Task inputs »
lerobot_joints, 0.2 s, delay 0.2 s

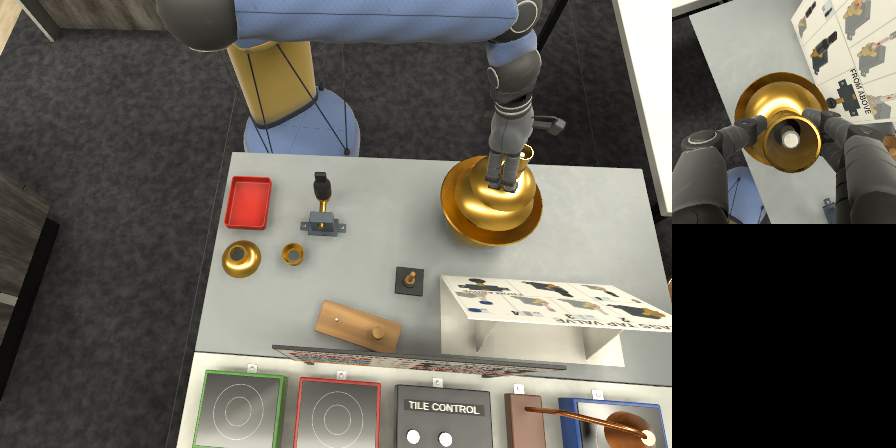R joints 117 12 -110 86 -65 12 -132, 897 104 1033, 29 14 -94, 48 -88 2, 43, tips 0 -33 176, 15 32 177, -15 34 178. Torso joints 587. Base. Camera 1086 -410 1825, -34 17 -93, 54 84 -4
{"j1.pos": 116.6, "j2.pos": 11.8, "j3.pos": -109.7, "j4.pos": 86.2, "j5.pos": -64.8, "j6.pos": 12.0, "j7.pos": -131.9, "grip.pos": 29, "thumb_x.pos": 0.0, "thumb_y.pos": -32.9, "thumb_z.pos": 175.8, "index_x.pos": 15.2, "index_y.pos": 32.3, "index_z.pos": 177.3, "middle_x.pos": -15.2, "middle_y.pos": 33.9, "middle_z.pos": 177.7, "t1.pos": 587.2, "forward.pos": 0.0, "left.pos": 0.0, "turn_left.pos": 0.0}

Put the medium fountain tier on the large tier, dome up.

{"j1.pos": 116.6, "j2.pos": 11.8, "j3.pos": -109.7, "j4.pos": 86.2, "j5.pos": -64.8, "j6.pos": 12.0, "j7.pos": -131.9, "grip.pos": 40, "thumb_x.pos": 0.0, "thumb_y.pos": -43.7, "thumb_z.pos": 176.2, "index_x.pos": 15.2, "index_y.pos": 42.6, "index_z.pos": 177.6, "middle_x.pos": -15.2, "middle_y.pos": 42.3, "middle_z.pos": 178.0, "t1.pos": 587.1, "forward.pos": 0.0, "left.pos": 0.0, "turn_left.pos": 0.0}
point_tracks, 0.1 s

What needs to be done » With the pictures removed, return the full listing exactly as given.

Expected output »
lerobot_joints, 0.2 s, delay 0.2 s

R joints 117 12 -110 86 -65 12 -132, 897 104 1033, 29 14 -94, 48 -88 2, 43, tips 0 -33 176, 15 32 177, -15 34 178. Torso joints 587. Base. Camera 1086 -410 1825, -34 17 -93, 54 84 -4
{"j1.pos": 116.6, "j2.pos": 11.8, "j3.pos": -109.7, "j4.pos": 86.2, "j5.pos": -64.8, "j6.pos": 12.0, "j7.pos": -131.9, "grip.pos": 29, "thumb_x.pos": 0.0, "thumb_y.pos": -32.9, "thumb_z.pos": 175.8, "index_x.pos": 15.2, "index_y.pos": 32.3, "index_z.pos": 177.3, "middle_x.pos": -15.2, "middle_y.pos": 33.9, "middle_z.pos": 177.7, "t1.pos": 587.2, "forward.pos": 0.0, "left.pos": 0.0, "turn_left.pos": 0.0}

Put the medium fountain tier on the large tier, dome up.

{"j1.pos": 116.6, "j2.pos": 11.8, "j3.pos": -109.7, "j4.pos": 86.2, "j5.pos": -64.8, "j6.pos": 12.0, "j7.pos": -131.9, "grip.pos": 40, "thumb_x.pos": 0.0, "thumb_y.pos": -43.7, "thumb_z.pos": 176.2, "index_x.pos": 15.2, "index_y.pos": 42.6, "index_z.pos": 177.6, "middle_x.pos": -15.2, "middle_y.pos": 42.3, "middle_z.pos": 178.0, "t1.pos": 587.1, "forward.pos": 0.0, "left.pos": 0.0, "turn_left.pos": 0.0}
point_tracks, 0.1 s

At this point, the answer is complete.